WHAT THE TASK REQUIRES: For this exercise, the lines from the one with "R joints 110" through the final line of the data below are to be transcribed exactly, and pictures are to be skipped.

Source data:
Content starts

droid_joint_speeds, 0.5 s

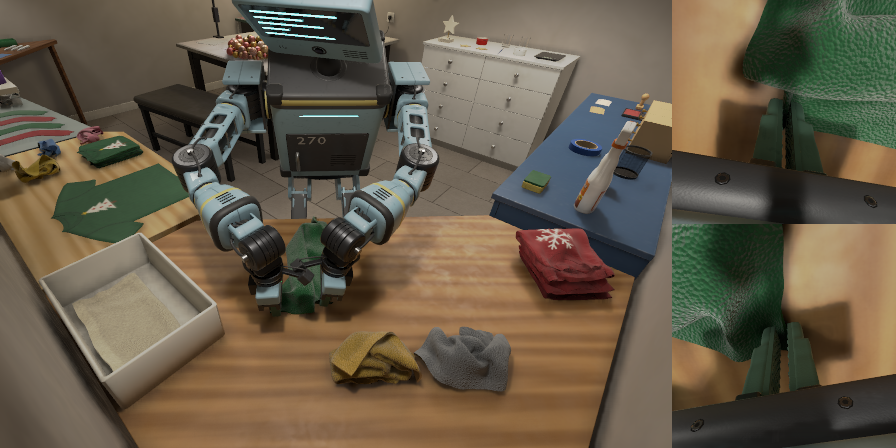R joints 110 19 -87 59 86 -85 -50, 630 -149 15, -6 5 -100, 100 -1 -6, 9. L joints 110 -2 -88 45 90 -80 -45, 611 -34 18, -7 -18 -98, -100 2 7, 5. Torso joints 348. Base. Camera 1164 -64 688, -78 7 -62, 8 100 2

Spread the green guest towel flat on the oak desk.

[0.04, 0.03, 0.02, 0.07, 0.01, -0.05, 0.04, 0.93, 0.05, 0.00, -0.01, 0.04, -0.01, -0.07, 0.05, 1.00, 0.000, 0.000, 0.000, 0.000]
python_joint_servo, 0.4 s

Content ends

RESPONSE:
R joints 110 19 -87 59 86 -85 -50, 630 -149 15, -6 5 -100, 100 -1 -6, 9. L joints 110 -2 -88 45 90 -80 -45, 611 -34 18, -7 -18 -98, -100 2 7, 5. Torso joints 348. Base. Camera 1164 -64 688, -78 7 -62, 8 100 2

Spread the green guest towel flat on the oak desk.

[0.04, 0.03, 0.02, 0.07, 0.01, -0.05, 0.04, 0.93, 0.05, 0.00, -0.01, 0.04, -0.01, -0.07, 0.05, 1.00, 0.000, 0.000, 0.000, 0.000]
python_joint_servo, 0.4 s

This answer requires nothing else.